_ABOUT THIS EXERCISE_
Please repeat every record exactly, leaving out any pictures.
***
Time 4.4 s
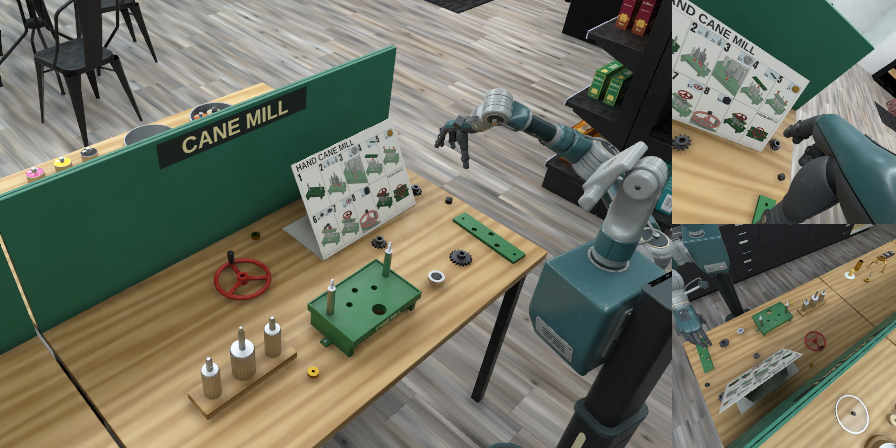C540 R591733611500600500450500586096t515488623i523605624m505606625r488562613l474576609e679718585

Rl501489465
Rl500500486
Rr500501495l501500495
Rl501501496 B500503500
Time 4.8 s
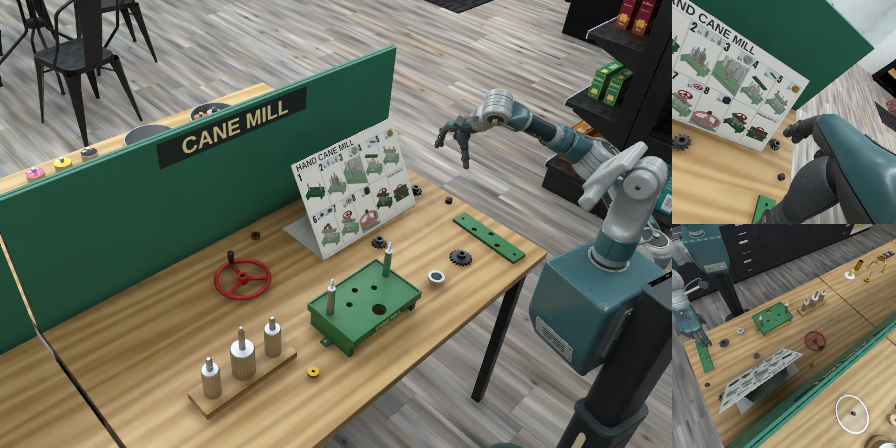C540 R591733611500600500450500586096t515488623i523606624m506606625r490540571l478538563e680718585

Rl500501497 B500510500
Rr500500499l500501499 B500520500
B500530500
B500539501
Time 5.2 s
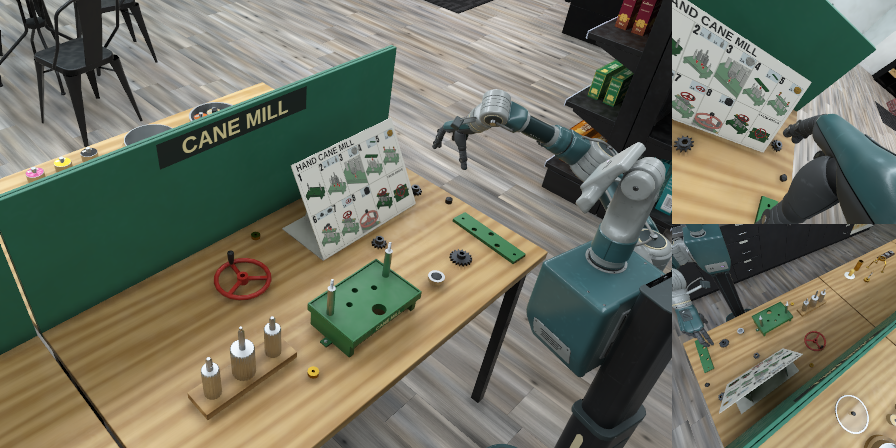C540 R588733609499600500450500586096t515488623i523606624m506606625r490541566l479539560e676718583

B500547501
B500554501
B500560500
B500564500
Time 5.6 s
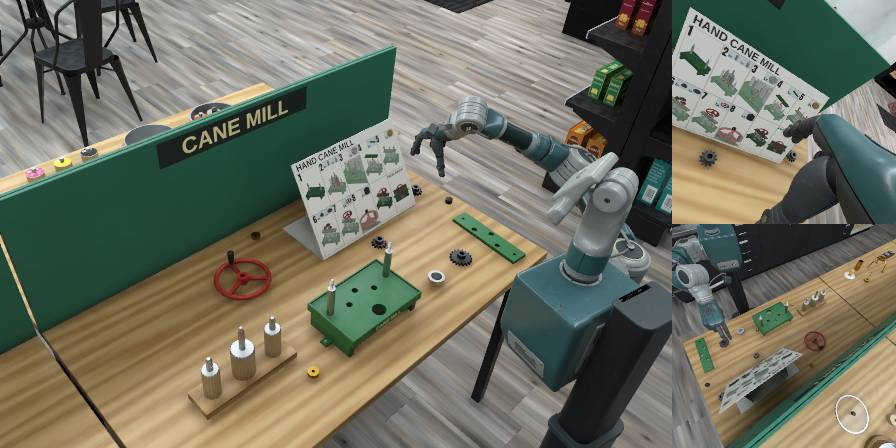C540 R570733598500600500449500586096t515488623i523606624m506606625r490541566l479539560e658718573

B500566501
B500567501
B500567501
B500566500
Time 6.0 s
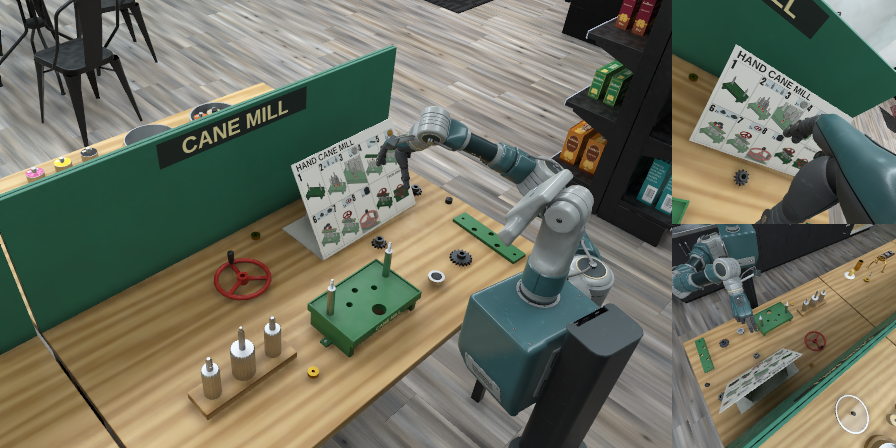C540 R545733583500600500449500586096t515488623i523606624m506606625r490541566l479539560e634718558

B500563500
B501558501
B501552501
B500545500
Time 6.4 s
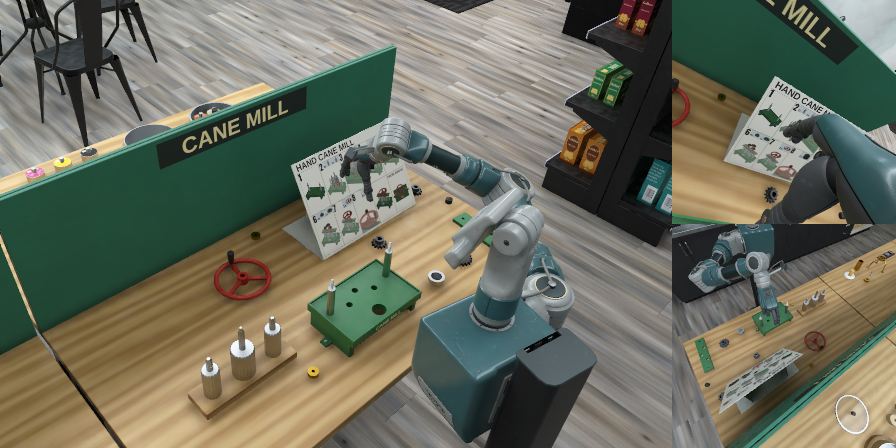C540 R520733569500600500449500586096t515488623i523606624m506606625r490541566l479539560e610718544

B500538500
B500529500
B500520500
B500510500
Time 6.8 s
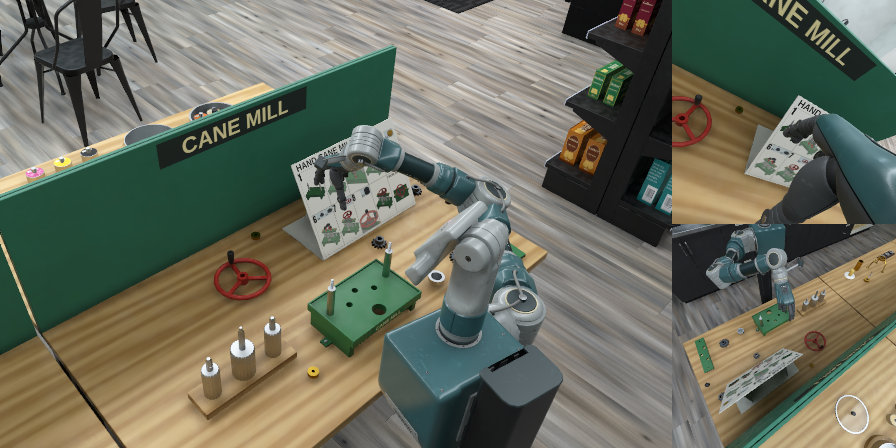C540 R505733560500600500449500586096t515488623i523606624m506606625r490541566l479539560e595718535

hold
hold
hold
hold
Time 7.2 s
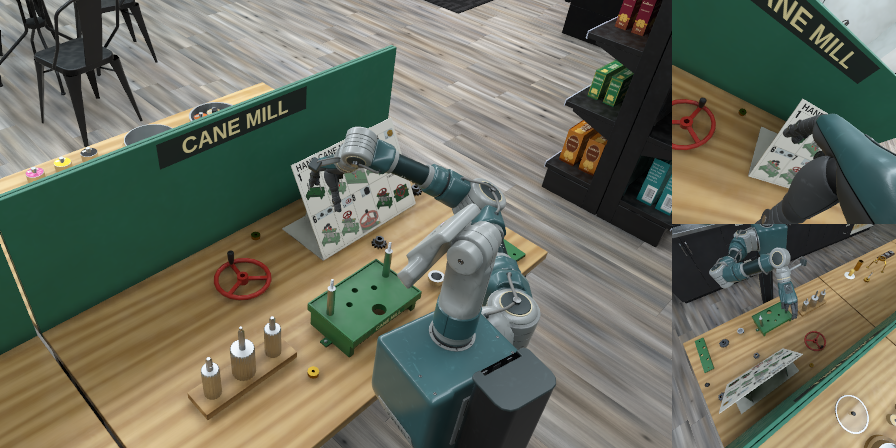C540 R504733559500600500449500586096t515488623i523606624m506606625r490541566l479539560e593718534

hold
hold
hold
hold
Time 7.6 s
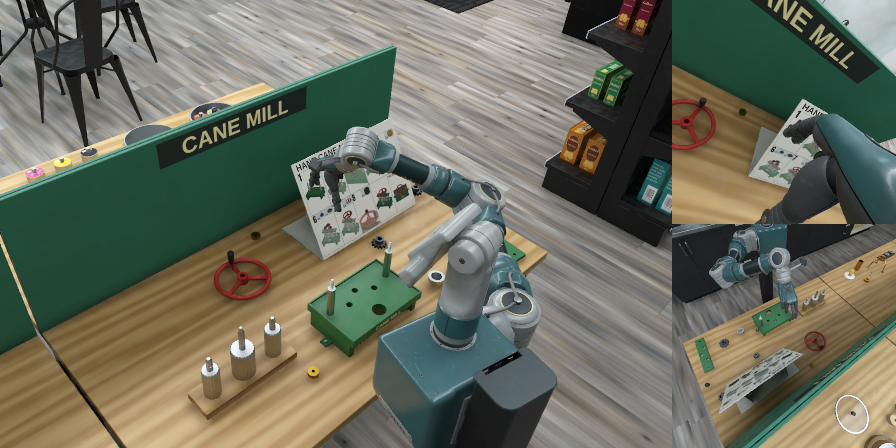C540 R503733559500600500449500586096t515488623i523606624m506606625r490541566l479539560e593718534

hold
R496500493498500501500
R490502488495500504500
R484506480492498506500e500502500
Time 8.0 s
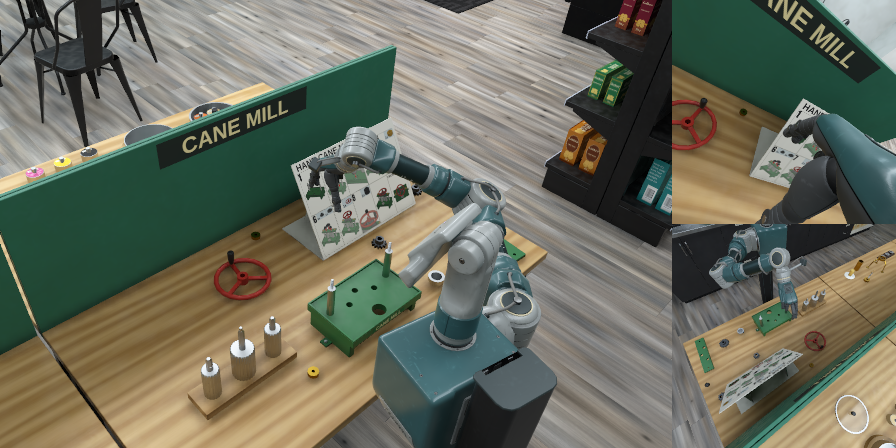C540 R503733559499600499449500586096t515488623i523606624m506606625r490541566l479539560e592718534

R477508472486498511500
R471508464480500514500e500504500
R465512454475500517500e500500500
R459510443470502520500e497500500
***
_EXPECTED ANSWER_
Time 4.4 s
C540 R591733611500600500450500586096t515488623i523605624m505606625r488562613l474576609e679718585

Rl501489465
Rl500500486
Rr500501495l501500495
Rl501501496 B500503500
Time 4.8 s
C540 R591733611500600500450500586096t515488623i523606624m506606625r490540571l478538563e680718585

Rl500501497 B500510500
Rr500500499l500501499 B500520500
B500530500
B500539501
Time 5.2 s
C540 R588733609499600500450500586096t515488623i523606624m506606625r490541566l479539560e676718583

B500547501
B500554501
B500560500
B500564500
Time 5.6 s
C540 R570733598500600500449500586096t515488623i523606624m506606625r490541566l479539560e658718573

B500566501
B500567501
B500567501
B500566500
Time 6.0 s
C540 R545733583500600500449500586096t515488623i523606624m506606625r490541566l479539560e634718558

B500563500
B501558501
B501552501
B500545500
Time 6.4 s
C540 R520733569500600500449500586096t515488623i523606624m506606625r490541566l479539560e610718544

B500538500
B500529500
B500520500
B500510500
Time 6.8 s
C540 R505733560500600500449500586096t515488623i523606624m506606625r490541566l479539560e595718535

hold
hold
hold
hold
Time 7.2 s
C540 R504733559500600500449500586096t515488623i523606624m506606625r490541566l479539560e593718534

hold
hold
hold
hold
Time 7.6 s
C540 R503733559500600500449500586096t515488623i523606624m506606625r490541566l479539560e593718534

hold
R496500493498500501500
R490502488495500504500
R484506480492498506500e500502500
Time 8.0 s
C540 R503733559499600499449500586096t515488623i523606624m506606625r490541566l479539560e592718534

R477508472486498511500
R471508464480500514500e500504500
R465512454475500517500e500500500
R459510443470502520500e497500500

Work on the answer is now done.